Football

Joe Gomez injury update: Liverpool defender could play again this season after scans reveal no ligament damage


Joe Gomez could play again this season after scans on the Liverpool defender’s serious knee injury revealed no ligament damage, though he is likely to miss a significant part of the campaign.

Gomez was immediately sent for scans which revealed that he not suffered recurrence of the anterior cruciate ligament injury that caused him to miss much of the 2015/16 season.

The England defender has since undergone successful surgery on a tendon in his knee and, though the issue is serious and no timescale has been set on his return, Liverpool are not ruling him out for the rest of the season.

Liverpool manager Jurgen Klopp

(Liverpool FC via Getty Images)

Joel Matip only recently returned from injury himself but is now Jurgen Klopp’s only fit, senior centre-back, with the inexperienced pair of Rhys Williams and Nathaniel Phillips in reserve.

Klopp spoke out in the interests of player welfare following Alexander-Arnold’s calf injury in Sunday’s 1-1 draw with Manchester City at the Etihad, criticsing the Premier League for their fixture scheduling and substitution rules.

The Liverpool manager was in favour of the top flight retaining the five subs per-game rule which was introduced last season during Project Restart, only to be shelved for the new campaign.

Gareth Southgate, the England manager, insisted on Wednesday that the national team set-up had been careful with Gomez and other players who are playing three games a week at club level due to European commitments.

“With Joe, we knew the load he has had in the last six weeks or so,” he said. “We gave him and the other players who had been in European matches who played Sunday, an extra day’s recovery.
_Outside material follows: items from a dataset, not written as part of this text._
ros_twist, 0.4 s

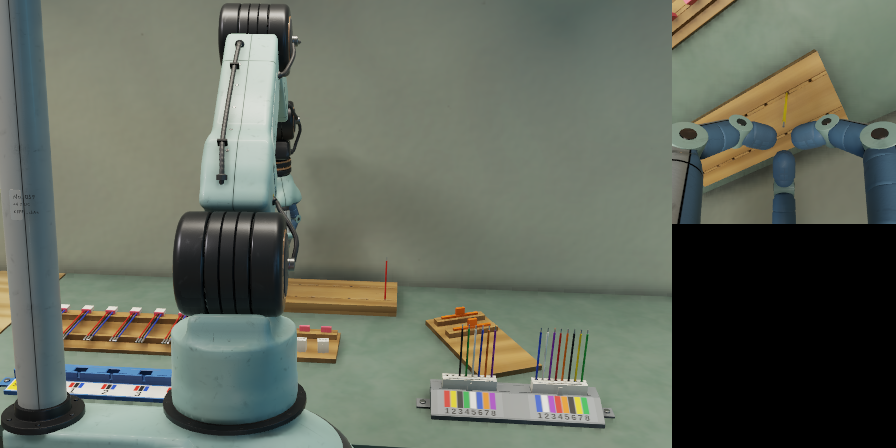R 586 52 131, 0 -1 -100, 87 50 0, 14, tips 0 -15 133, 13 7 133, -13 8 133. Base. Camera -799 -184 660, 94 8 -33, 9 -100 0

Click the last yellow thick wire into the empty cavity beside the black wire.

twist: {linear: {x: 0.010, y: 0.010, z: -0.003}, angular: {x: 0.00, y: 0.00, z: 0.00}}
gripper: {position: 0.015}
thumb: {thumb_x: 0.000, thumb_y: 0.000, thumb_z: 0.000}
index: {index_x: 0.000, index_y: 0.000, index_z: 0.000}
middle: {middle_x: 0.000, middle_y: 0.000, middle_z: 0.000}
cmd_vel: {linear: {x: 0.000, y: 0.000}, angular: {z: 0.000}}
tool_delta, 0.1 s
Yet still something like this has happened.”

Southgate said that while debates over extra substitutions were valid, authorities and organisers should have taken the opportunity presented by the pandemic to devise a schedule which supported player welfare.

“There was an opportunity this year to think differently. The pandemic has thrown up all sorts of difficulties for people. But everybody has tried to cram the programme into a smaller period.

“We are going to see injuries. It’s a desperately sad situation. When you see the impact on an individual, it hits home even more.

“A lot of these discussions should have happened in the summer. We could have adjusted the calendar in its entirety and all worked together. But people haven’t done that.”